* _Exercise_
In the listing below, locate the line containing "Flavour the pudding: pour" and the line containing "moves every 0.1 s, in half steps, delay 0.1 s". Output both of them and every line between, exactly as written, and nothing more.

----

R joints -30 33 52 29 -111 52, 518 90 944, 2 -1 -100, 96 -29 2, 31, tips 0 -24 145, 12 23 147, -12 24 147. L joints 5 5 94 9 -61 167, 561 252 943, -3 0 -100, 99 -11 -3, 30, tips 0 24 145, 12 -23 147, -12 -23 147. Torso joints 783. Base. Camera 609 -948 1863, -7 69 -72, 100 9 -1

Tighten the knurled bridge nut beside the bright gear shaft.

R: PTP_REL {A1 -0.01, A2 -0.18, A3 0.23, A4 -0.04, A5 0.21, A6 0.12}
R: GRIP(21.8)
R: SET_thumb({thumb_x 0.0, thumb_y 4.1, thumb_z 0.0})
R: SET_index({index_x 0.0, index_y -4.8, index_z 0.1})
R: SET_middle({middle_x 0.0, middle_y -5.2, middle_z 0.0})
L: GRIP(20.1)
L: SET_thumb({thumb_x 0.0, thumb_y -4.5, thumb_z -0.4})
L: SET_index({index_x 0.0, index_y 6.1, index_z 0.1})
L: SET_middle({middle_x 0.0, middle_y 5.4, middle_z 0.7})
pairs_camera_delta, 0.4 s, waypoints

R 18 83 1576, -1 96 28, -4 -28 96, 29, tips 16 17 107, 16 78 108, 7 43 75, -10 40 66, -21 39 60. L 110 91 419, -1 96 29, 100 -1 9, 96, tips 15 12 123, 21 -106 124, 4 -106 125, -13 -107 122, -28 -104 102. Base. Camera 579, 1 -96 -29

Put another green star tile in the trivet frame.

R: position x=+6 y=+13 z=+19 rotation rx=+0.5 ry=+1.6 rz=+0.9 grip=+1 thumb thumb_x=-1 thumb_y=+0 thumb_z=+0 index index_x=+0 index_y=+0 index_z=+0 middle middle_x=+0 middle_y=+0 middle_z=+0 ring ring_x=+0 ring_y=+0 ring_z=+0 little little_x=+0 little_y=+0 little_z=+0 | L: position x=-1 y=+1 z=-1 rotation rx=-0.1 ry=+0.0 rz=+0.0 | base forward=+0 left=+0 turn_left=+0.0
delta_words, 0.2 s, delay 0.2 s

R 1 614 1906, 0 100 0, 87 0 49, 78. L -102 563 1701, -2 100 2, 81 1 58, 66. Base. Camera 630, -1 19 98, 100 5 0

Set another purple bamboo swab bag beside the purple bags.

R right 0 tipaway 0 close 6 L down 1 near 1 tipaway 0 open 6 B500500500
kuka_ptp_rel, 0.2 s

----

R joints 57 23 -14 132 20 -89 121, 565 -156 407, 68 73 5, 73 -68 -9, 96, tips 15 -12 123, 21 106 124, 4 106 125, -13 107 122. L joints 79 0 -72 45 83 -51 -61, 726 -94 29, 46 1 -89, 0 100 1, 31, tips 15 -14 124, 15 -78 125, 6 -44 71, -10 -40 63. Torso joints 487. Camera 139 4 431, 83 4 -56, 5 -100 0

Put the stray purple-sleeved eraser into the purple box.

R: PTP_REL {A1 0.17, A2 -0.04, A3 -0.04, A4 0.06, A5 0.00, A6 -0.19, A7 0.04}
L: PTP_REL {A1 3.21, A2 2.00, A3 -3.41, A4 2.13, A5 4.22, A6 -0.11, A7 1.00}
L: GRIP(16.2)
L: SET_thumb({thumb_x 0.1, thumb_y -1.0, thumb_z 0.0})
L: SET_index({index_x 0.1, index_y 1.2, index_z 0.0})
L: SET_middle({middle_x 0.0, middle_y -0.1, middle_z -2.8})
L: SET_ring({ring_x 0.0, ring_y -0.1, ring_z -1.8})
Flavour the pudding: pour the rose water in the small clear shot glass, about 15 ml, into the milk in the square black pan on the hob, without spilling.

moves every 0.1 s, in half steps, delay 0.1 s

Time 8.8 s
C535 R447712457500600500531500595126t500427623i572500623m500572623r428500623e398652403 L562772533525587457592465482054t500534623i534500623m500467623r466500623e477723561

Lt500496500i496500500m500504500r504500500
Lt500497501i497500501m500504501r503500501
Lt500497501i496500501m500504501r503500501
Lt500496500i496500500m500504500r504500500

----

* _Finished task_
Flavour the pudding: pour the rose water in the small clear shot glass, about 15 ml, into the milk in the square black pan on the hob, without spilling.

moves every 0.1 s, in half steps, delay 0.1 s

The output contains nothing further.